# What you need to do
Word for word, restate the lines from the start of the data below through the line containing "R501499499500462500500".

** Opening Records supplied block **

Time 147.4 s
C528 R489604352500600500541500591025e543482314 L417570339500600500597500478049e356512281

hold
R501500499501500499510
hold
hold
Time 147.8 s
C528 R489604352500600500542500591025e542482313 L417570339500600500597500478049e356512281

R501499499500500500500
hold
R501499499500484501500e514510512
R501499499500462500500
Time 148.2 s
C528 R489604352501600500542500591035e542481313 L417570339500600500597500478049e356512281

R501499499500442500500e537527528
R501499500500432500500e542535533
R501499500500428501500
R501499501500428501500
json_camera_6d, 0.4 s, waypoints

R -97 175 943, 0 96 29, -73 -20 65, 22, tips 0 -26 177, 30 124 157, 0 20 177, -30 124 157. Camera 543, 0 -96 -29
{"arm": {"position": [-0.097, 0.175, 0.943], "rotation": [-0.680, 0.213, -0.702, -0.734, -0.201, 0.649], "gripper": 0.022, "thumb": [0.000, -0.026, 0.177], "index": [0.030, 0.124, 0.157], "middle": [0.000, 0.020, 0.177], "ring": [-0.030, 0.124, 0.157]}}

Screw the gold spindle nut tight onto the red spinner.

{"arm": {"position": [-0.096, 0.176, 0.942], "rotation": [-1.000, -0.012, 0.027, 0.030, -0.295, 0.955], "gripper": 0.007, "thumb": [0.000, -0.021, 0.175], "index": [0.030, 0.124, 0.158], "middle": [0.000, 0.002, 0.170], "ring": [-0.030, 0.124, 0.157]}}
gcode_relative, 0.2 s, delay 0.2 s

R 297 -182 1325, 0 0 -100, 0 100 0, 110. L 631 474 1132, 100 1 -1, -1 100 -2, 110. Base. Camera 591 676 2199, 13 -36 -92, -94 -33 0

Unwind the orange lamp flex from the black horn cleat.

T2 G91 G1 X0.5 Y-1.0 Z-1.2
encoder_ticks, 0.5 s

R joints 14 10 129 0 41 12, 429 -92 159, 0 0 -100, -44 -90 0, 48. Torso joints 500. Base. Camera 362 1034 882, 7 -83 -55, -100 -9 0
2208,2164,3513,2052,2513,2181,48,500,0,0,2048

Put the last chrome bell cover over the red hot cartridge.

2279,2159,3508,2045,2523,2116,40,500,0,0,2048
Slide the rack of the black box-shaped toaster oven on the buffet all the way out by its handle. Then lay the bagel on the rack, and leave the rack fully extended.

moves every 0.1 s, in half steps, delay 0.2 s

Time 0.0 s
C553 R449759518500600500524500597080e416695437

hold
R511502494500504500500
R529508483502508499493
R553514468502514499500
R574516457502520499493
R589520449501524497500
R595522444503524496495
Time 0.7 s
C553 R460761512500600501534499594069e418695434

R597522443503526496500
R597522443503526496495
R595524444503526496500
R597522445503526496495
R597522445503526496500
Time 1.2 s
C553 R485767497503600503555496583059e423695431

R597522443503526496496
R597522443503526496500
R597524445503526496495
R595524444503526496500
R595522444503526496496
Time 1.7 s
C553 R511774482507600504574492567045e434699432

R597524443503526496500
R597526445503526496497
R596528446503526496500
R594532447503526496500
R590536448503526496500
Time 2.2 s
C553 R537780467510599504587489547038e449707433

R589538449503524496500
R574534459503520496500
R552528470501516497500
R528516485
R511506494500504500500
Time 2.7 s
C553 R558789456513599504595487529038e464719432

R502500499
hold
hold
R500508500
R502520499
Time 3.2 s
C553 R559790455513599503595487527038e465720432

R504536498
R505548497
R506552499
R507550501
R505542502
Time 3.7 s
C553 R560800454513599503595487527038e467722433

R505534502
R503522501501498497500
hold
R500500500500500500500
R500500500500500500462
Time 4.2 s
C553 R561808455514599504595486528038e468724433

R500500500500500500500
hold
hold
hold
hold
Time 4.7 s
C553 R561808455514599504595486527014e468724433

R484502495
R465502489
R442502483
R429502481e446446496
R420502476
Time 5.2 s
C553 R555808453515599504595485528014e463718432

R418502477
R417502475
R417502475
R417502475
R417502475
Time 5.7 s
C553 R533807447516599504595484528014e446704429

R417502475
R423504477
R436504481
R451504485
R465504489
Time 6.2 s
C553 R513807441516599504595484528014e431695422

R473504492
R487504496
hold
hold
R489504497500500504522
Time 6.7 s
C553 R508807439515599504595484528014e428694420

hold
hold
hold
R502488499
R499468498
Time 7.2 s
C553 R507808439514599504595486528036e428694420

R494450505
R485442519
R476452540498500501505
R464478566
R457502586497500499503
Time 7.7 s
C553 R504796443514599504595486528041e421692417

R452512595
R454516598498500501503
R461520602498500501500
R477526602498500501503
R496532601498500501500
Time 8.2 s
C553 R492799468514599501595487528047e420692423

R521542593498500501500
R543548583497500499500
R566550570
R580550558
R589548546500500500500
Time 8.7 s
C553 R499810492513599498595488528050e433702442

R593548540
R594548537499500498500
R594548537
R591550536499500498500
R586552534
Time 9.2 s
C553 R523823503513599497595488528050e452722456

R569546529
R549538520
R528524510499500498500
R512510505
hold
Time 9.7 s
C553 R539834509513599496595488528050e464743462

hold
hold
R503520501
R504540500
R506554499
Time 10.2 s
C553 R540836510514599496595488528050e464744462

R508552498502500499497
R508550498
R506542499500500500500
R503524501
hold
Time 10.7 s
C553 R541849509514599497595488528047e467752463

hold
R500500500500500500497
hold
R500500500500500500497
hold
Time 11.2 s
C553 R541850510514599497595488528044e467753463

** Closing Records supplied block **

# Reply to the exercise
Time 147.4 s
C528 R489604352500600500541500591025e543482314 L417570339500600500597500478049e356512281

hold
R501500499501500499510
hold
hold
Time 147.8 s
C528 R489604352500600500542500591025e542482313 L417570339500600500597500478049e356512281

R501499499500500500500
hold
R501499499500484501500e514510512
R501499499500462500500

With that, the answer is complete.